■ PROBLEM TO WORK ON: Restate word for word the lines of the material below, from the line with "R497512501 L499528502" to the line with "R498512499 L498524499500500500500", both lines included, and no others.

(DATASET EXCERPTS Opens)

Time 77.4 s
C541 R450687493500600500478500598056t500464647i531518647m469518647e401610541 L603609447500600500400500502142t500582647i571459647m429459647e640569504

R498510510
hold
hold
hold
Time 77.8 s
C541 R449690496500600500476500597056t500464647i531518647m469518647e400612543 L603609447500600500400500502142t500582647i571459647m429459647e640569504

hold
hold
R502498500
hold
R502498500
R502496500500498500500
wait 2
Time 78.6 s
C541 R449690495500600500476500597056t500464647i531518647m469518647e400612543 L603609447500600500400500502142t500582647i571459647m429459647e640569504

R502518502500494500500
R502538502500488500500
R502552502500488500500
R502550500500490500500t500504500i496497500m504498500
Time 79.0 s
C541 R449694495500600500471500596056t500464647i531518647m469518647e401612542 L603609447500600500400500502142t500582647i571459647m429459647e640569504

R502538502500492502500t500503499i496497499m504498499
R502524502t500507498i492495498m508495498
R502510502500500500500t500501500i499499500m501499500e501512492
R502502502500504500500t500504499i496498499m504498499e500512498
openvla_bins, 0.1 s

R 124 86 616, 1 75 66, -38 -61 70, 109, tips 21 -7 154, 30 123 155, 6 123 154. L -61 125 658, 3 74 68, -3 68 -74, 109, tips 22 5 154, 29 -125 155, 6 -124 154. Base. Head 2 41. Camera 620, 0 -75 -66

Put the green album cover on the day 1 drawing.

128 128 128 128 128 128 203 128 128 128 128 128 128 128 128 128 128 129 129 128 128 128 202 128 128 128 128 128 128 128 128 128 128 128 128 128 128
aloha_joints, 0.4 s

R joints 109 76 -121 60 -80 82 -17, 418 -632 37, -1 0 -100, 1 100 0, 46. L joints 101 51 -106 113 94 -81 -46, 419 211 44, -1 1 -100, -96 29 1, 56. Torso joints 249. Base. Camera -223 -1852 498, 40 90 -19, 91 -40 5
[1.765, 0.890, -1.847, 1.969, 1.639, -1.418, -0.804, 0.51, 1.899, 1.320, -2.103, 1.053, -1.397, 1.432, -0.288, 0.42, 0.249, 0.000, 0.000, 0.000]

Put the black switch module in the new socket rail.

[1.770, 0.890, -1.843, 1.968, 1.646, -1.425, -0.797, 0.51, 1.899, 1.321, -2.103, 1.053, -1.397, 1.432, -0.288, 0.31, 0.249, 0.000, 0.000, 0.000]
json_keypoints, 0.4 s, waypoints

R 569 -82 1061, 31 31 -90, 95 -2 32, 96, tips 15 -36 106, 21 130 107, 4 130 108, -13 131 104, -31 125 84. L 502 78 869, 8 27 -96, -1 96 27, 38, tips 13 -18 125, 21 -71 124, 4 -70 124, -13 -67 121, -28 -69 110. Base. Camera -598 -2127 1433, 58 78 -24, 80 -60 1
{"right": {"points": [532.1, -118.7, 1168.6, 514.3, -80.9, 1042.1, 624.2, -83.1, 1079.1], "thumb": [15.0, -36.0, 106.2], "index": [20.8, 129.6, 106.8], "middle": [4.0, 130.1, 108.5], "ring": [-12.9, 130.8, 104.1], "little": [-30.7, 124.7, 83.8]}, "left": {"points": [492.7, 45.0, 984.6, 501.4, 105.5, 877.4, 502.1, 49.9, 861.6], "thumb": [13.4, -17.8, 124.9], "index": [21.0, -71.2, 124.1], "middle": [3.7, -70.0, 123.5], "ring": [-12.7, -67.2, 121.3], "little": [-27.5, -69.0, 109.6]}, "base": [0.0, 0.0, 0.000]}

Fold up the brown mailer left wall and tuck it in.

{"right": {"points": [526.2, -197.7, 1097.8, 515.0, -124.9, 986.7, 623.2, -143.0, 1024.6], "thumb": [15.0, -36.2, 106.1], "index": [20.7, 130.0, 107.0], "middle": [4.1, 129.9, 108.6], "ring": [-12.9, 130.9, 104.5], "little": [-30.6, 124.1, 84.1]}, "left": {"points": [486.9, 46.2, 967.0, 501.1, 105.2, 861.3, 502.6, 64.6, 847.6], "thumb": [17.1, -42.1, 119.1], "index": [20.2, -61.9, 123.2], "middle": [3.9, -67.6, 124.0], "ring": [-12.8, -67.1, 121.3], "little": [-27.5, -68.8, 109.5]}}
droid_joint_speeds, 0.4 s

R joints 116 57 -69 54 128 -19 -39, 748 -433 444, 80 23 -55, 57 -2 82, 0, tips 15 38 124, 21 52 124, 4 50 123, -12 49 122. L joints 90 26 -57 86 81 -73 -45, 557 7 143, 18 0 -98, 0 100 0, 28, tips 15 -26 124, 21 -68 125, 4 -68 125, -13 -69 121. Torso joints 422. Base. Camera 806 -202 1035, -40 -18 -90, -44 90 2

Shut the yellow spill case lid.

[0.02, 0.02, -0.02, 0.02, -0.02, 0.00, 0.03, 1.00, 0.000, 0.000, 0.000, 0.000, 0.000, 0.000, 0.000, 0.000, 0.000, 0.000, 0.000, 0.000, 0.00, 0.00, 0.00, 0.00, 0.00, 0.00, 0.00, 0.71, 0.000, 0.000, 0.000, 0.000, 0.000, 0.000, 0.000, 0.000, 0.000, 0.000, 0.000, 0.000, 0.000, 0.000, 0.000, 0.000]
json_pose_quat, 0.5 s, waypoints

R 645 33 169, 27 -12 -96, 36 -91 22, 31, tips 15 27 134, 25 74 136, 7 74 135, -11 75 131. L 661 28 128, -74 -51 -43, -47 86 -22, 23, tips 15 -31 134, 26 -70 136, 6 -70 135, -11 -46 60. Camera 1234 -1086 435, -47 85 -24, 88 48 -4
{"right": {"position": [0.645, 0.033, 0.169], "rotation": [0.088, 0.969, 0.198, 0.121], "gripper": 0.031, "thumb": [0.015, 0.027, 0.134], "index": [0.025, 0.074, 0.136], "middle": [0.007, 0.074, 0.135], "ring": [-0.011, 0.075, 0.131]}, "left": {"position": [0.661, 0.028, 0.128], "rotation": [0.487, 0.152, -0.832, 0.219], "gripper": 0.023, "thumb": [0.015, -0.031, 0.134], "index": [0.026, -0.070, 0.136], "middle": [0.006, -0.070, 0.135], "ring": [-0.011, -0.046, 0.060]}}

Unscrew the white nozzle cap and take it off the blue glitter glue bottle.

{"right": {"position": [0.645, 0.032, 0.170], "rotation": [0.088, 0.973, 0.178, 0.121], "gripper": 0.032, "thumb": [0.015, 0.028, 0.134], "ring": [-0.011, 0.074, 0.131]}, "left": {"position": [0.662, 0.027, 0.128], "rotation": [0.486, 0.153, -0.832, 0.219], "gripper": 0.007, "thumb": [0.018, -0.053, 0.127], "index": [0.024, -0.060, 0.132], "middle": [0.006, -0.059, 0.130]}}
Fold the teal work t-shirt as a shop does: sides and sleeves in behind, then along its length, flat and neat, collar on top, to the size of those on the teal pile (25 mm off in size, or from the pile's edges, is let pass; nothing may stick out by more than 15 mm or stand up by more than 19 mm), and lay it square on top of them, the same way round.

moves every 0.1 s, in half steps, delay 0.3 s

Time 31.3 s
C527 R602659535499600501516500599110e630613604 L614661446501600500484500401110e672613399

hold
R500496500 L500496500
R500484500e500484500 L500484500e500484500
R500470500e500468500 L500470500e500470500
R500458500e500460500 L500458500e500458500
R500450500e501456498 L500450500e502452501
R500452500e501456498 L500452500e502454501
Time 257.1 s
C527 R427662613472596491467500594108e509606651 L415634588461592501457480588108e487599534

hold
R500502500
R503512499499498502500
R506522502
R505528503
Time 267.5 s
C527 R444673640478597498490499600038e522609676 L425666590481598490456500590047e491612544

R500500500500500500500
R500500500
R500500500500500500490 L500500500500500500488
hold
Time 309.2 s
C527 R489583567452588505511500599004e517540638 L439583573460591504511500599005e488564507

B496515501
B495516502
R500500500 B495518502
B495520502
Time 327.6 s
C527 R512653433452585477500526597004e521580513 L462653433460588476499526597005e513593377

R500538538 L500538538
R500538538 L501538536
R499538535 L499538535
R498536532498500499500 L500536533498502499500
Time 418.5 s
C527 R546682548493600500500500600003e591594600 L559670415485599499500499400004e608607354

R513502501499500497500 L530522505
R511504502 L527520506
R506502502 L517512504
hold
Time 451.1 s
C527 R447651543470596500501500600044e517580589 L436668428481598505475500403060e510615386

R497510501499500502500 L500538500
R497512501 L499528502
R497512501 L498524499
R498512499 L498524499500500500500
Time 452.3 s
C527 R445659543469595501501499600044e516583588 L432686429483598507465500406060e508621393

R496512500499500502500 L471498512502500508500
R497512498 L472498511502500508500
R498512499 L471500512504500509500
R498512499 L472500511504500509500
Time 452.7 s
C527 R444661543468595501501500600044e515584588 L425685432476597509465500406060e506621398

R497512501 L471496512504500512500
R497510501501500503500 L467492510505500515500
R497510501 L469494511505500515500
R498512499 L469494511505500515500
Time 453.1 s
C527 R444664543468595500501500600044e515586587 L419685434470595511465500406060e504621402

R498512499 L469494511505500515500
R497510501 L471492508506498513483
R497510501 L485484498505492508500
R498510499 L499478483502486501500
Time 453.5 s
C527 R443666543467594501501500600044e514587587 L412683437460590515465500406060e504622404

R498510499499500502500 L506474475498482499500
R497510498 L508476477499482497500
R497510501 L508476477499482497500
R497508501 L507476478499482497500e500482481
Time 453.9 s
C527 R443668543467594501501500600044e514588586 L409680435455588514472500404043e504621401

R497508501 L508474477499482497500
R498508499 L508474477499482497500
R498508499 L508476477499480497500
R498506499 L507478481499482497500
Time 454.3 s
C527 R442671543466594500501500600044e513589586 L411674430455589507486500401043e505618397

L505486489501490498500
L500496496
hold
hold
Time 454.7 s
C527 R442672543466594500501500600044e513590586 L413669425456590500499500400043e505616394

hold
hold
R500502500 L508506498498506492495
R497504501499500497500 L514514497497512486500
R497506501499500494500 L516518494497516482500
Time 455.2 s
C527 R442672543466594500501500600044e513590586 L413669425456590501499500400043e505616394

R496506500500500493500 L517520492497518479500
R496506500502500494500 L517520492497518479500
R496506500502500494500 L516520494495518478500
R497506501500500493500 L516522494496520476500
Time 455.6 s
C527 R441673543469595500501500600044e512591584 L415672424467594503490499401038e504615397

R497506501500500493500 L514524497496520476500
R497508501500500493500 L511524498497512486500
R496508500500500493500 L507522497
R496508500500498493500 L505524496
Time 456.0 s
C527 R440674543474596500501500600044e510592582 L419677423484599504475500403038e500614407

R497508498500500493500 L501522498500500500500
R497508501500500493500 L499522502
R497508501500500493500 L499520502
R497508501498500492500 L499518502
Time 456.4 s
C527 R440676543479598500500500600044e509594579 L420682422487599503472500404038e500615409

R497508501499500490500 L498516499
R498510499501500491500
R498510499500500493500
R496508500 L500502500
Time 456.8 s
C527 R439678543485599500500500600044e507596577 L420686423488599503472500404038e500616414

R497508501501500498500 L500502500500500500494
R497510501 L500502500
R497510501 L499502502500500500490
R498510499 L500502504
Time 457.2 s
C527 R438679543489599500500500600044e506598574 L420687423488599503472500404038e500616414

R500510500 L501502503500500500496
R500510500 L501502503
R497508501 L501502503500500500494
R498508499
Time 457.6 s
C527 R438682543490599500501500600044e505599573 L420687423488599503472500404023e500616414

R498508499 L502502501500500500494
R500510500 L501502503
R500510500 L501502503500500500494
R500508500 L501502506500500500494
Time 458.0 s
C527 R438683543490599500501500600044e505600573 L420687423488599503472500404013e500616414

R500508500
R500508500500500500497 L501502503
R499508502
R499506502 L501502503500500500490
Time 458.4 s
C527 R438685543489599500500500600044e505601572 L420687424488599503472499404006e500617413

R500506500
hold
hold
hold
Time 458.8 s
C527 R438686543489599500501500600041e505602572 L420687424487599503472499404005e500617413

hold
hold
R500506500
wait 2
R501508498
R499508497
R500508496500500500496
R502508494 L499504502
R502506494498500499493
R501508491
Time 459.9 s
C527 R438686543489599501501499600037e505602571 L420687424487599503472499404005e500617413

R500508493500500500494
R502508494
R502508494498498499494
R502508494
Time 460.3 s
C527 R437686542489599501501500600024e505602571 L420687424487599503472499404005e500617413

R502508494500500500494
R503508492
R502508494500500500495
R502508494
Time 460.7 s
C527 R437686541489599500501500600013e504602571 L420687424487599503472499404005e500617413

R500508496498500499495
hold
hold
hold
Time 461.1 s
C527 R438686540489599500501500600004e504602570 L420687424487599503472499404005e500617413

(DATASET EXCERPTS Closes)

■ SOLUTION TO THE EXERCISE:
R497512501 L499528502
R497512501 L498524499
R498512499 L498524499500500500500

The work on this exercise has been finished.